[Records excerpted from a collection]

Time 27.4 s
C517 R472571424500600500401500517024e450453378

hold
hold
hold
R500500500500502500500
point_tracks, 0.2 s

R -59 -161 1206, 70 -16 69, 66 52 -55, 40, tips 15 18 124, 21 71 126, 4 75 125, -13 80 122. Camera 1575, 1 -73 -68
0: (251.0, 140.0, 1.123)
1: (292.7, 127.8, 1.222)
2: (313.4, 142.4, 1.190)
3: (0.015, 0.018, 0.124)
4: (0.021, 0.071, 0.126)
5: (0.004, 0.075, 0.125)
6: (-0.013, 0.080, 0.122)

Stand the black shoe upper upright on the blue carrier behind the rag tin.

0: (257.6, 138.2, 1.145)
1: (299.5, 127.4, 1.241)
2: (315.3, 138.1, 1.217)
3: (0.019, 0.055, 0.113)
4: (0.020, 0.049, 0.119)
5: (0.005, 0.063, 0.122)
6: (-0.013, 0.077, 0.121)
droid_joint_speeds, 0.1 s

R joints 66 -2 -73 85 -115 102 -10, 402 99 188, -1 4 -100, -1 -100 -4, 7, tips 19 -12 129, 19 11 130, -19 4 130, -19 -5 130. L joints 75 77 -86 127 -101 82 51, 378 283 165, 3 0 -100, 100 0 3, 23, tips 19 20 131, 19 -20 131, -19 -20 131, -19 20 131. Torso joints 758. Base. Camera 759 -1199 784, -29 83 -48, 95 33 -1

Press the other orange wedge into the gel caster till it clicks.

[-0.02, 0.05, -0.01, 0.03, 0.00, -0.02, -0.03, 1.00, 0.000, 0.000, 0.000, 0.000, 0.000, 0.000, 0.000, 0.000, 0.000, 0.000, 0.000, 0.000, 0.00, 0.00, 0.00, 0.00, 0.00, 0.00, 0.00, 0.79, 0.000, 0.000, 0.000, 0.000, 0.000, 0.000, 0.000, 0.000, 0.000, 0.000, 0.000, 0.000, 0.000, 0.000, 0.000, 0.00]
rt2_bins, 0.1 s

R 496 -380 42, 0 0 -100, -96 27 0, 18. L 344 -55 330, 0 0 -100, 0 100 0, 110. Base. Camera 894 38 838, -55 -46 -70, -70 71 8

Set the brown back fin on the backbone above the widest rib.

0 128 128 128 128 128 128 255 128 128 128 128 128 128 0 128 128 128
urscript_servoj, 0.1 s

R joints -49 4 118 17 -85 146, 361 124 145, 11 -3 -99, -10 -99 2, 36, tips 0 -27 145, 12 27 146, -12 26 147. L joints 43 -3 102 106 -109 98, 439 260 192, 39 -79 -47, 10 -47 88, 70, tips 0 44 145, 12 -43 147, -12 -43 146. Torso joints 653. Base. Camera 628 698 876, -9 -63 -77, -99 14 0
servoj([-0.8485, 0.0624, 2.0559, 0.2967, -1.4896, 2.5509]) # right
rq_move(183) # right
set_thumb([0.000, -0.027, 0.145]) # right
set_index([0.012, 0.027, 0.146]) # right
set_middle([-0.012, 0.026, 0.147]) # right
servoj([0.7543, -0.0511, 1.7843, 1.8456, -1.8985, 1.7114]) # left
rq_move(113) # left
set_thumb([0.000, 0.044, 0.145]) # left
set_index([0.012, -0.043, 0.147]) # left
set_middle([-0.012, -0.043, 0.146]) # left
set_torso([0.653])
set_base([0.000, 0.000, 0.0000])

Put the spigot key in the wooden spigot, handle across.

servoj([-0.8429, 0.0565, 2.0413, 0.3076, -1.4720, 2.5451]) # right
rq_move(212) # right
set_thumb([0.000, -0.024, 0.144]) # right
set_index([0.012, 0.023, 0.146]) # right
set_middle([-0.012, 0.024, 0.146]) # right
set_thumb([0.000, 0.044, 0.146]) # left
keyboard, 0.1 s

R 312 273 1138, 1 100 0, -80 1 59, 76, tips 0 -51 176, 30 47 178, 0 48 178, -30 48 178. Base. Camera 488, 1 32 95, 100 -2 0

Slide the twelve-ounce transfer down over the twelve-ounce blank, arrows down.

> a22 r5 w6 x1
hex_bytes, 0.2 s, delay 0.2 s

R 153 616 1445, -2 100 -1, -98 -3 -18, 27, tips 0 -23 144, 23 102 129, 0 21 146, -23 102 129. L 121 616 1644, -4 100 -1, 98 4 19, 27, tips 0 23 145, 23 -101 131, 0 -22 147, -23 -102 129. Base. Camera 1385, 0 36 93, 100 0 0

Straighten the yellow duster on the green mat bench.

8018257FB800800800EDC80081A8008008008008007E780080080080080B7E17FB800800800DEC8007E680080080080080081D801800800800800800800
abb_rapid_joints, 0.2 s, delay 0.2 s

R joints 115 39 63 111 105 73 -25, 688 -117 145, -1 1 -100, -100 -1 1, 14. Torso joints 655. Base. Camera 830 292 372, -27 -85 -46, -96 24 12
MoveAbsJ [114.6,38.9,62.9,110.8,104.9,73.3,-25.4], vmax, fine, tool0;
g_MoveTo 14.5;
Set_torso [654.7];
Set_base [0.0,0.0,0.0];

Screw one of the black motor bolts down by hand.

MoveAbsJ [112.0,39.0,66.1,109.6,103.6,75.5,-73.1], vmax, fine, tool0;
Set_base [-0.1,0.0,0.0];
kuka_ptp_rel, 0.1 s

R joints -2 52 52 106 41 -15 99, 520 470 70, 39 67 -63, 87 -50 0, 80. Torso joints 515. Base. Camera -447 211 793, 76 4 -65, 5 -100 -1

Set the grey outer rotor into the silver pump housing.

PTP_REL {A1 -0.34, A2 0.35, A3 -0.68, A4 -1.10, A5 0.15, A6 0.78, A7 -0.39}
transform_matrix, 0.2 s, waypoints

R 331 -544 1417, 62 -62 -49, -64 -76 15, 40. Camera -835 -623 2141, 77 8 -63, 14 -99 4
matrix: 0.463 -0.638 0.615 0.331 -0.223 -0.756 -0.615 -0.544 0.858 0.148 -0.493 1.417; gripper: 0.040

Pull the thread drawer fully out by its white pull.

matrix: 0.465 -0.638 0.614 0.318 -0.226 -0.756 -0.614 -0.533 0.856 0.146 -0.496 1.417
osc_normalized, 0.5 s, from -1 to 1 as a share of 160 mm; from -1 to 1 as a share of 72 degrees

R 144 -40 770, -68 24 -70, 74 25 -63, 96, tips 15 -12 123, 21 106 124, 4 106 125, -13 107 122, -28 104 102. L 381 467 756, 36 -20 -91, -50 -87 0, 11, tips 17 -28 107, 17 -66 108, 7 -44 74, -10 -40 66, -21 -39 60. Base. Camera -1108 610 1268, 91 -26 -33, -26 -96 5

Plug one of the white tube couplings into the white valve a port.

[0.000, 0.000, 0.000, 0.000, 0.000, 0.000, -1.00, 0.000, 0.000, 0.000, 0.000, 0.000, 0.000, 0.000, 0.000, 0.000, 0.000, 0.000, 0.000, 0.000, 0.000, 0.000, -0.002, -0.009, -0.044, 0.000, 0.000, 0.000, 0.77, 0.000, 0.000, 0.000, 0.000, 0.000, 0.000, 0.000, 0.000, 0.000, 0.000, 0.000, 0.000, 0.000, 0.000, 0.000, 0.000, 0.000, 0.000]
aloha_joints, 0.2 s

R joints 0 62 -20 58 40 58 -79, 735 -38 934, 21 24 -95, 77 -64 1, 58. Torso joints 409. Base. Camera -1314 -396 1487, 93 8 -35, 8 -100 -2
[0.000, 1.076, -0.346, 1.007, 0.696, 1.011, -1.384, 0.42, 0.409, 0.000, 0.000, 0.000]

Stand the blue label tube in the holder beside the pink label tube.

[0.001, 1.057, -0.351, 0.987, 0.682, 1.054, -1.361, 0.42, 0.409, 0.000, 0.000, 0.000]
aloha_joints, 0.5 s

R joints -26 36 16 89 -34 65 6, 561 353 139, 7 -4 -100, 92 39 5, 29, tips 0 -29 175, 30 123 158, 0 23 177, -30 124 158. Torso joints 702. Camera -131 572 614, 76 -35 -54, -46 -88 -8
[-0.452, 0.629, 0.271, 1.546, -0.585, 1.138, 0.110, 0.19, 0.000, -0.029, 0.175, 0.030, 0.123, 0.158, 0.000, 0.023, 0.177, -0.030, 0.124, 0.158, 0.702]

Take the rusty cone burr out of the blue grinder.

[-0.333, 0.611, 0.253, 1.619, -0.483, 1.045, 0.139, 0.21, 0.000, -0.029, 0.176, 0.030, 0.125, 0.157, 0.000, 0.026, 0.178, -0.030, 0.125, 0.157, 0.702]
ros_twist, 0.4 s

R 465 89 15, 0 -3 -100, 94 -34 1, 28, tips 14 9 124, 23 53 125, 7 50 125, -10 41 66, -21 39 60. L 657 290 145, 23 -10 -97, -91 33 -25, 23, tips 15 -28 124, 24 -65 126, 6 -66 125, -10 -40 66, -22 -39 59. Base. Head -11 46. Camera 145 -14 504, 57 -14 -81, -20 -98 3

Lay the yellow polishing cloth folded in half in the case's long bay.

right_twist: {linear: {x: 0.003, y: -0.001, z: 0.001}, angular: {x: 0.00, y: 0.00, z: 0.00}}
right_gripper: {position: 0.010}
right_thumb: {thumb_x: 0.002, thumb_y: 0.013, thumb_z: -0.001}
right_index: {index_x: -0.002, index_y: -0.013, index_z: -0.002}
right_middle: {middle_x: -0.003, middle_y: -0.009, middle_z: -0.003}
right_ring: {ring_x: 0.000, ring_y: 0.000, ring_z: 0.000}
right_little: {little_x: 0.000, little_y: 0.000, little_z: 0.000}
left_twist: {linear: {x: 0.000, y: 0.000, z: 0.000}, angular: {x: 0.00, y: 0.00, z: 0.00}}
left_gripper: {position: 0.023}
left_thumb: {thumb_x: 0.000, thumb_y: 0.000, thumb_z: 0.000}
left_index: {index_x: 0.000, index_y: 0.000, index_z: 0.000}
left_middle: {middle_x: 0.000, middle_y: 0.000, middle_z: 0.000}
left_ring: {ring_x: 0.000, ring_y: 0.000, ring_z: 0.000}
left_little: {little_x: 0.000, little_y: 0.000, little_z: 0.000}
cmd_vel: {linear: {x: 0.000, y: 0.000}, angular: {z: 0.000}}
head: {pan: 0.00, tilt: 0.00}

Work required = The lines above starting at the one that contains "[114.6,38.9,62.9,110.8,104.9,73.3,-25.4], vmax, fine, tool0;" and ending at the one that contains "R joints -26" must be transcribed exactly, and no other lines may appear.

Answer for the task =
MoveAbsJ [114.6,38.9,62.9,110.8,104.9,73.3,-25.4], vmax, fine, tool0;
g_MoveTo 14.5;
Set_torso [654.7];
Set_base [0.0,0.0,0.0];

Screw one of the black motor bolts down by hand.

MoveAbsJ [112.0,39.0,66.1,109.6,103.6,75.5,-73.1], vmax, fine, tool0;
Set_base [-0.1,0.0,0.0];
kuka_ptp_rel, 0.1 s

R joints -2 52 52 106 41 -15 99, 520 470 70, 39 67 -63, 87 -50 0, 80. Torso joints 515. Base. Camera -447 211 793, 76 4 -65, 5 -100 -1

Set the grey outer rotor into the silver pump housing.

PTP_REL {A1 -0.34, A2 0.35, A3 -0.68, A4 -1.10, A5 0.15, A6 0.78, A7 -0.39}
transform_matrix, 0.2 s, waypoints

R 331 -544 1417, 62 -62 -49, -64 -76 15, 40. Camera -835 -623 2141, 77 8 -63, 14 -99 4
matrix: 0.463 -0.638 0.615 0.331 -0.223 -0.756 -0.615 -0.544 0.858 0.148 -0.493 1.417; gripper: 0.040

Pull the thread drawer fully out by its white pull.

matrix: 0.465 -0.638 0.614 0.318 -0.226 -0.756 -0.614 -0.533 0.856 0.146 -0.496 1.417
osc_normalized, 0.5 s, from -1 to 1 as a share of 160 mm; from -1 to 1 as a share of 72 degrees

R 144 -40 770, -68 24 -70, 74 25 -63, 96, tips 15 -12 123, 21 106 124, 4 106 125, -13 107 122, -28 104 102. L 381 467 756, 36 -20 -91, -50 -87 0, 11, tips 17 -28 107, 17 -66 108, 7 -44 74, -10 -40 66, -21 -39 60. Base. Camera -1108 610 1268, 91 -26 -33, -26 -96 5

Plug one of the white tube couplings into the white valve a port.

[0.000, 0.000, 0.000, 0.000, 0.000, 0.000, -1.00, 0.000, 0.000, 0.000, 0.000, 0.000, 0.000, 0.000, 0.000, 0.000, 0.000, 0.000, 0.000, 0.000, 0.000, 0.000, -0.002, -0.009, -0.044, 0.000, 0.000, 0.000, 0.77, 0.000, 0.000, 0.000, 0.000, 0.000, 0.000, 0.000, 0.000, 0.000, 0.000, 0.000, 0.000, 0.000, 0.000, 0.000, 0.000, 0.000, 0.000]
aloha_joints, 0.2 s

R joints 0 62 -20 58 40 58 -79, 735 -38 934, 21 24 -95, 77 -64 1, 58. Torso joints 409. Base. Camera -1314 -396 1487, 93 8 -35, 8 -100 -2
[0.000, 1.076, -0.346, 1.007, 0.696, 1.011, -1.384, 0.42, 0.409, 0.000, 0.000, 0.000]

Stand the blue label tube in the holder beside the pink label tube.

[0.001, 1.057, -0.351, 0.987, 0.682, 1.054, -1.361, 0.42, 0.409, 0.000, 0.000, 0.000]
aloha_joints, 0.5 s

R joints -26 36 16 89 -34 65 6, 561 353 139, 7 -4 -100, 92 39 5, 29, tips 0 -29 175, 30 123 158, 0 23 177, -30 124 158. Torso joints 702. Camera -131 572 614, 76 -35 -54, -46 -88 -8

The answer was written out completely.